1. An Interview With John Andrew Fredrick of The Black Watch Jammerzine Exclusive 30:33

Genius comes in many forms, and form in many different fields. Fields such as science, literature, history, and so on. Today we talk to a musician with an actual Ph.D. Yes, a doctor. Actually, not only does he have a doctorate in English, but righteous education in music and songwriting. I know, I tried to be clever but, listen to his band, The Black Watch, and their new album “The Gospel According to John” and you will see. The songs are beautifully crafted masterpieces and future classics. Check out our review HERE to hear previews.

And now we get to talk with John Andrew Fredrick, the man briefly described above and the mastermind behind The Black Watch as we talk about the new album, the current state of the music industry, guitars, and more. School is in session.

Check out and buy “The Gospel According to John” on Bandcamp HERE.
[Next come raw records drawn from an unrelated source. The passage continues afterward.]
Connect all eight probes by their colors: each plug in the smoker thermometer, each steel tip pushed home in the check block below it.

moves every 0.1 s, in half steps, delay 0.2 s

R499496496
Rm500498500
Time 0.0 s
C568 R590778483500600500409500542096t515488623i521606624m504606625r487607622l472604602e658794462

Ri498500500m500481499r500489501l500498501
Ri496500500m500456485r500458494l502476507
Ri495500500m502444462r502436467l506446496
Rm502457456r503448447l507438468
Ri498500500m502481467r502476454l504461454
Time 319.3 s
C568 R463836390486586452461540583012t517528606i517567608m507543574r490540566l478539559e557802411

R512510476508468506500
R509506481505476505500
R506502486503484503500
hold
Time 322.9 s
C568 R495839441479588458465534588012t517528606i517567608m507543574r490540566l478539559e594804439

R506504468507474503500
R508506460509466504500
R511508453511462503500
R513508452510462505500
photo credit Brendan Holmes
photo credit Brendan Holmes

About The Black Watch
All bands sit at the end of a heritage line – one that joins together the dots that mark their various influences, musical and otherwise. Trace that and you can see the unique DNA of the music they make. LA-based The Black Watch is at the end of a very long and complex line of influence back through musical history – one that connects the likes of The Velvet Underground, Robyn Hitchcock’s The Soft Boys and The Church, to later bands such as Guided by Voices, Interpol, and The Editors.

In their 30 years of making music, The Black Watch, who USA Today noted “should have become a household name a long time ago”, returns with a new collection of meandering riffs and mercurial lyrical content. ‘The Gospel According to John’ is the band’s 15th album, not including EPs and singles, following up ‘Highs & Lows’ (2015). This is the result of eleven months of recording with none other than Rob Campanella of The Brian Jonestown Massacre handling production, with mixing by Scott Campbell (Stevie Nicks, Shelby Lynne, Carina Round). The arrival of this new album recalls a recurring and unanswered question – Why has the band never made that jump from cult following to commercial concern?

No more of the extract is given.